Here are the three most problematic probes leaders tend to ask — old-fashioned questions that reinforce old-fashioned expectations. Consider the challenges associated with each, as well as alternative questions designed to launch a more contemporary, productive, expansive and satisfying career conversation.

1. Do you see a path for career advancement here?

There are two problems with this question. First, career paths may not be agile enough to meet the changing needs of today’s workforce and marketplace. Customer expectations are morphing fast. Innovation is spawning unexpected opportunities. The jobs of the future will be different from the jobs of today. As a result, blindly following career pathways could lead to dead ends rather than opportunities.

And second, advancement is just a drop in the ocean of what’s possible for employees who are looking for development. This narrow definition invites dissatisfaction because, in most organizations, promotions and moves are limited. De-emphasizing the illusive and amorphous concept of advancement allows you to focus on what is more plentiful and well within the sphere of influence of leaders and employees: meaningful challenges and development experiences.

So instead, begin asking: Can you access the challenges and experiences required for your continued development and growth? This opens the door to exploring stretch assignments, opportunities for greater visibility, strategic networking and more. It allows leaders and employees to jointly find dynamic possibilities beyond static and dated pathways of the past.

2. Do you have access to the training you need to develop your career?

This is another way leaders simultaneously set limited and unreasonable expectations with employees — expectations that lead to dissatisfaction. Development happens day in and day out through countless formal (and more frequently) informal ways.

Training, while important, is a relatively small element of the ecosystem of activities to drive development. Questions like this focus on areas over which leaders may have little control rather than those that are squarely within their spheres of influence.

So instead, begin asking: Do you have opportunities to learn and grow on a regular basis – through others or through experiences, allowing you to develop in ways that are meaningful to you?

Tap the full range of opportunities to develop informally — organic activities within the workflow, peers, coaching and more. Set the expectation that learning isn’t dispensed by the organization, rather sought out by the employee.

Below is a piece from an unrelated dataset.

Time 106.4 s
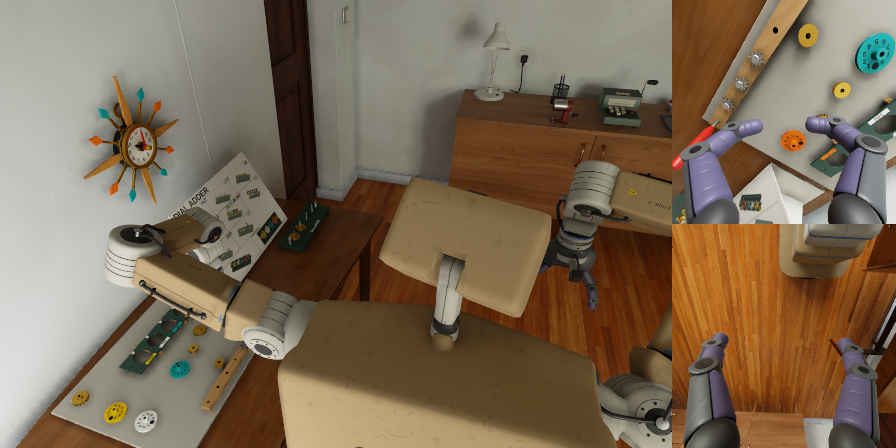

3. Do you have a documented development plan with concrete steps you need to take to reach your career goal within the next year?

Given the speed of business and the speed of change within business, annual plans are quickly becoming a thing of the past. Organizations and individuals must be more agile and nimble. This means shorter windows, incremental goals, development sprints and ongoing dialogue that takes advantage of ever-evolving opportunities in the moment.

So instead, begin asking: Do you routinely engage in discussions with others (leaders, peers, etc.) about ways to learn, stretch yourself, build new skills and/or grow in your current role?

Help employees understand that career development is a team sport versus an exclusive relationship with you, the leader. Encourage them to dialogue with and learn from others. And while your organization may require that a formal plan be tucked away somewhere, make sure that you and the employee are routinely talking about how their interests are evolving, how skill gaps are showing up and the learning that’s most necessary and appetizing now.

Peter McWilliams wrote: “Our thoughts create our reality — where we put our focus is the direction we tend to go.” And I’d suggest that the questions leaders ask can also change thoughts. Imagine the power we have through these simple alternate questions to create a new and more satisfying career development reality for employees.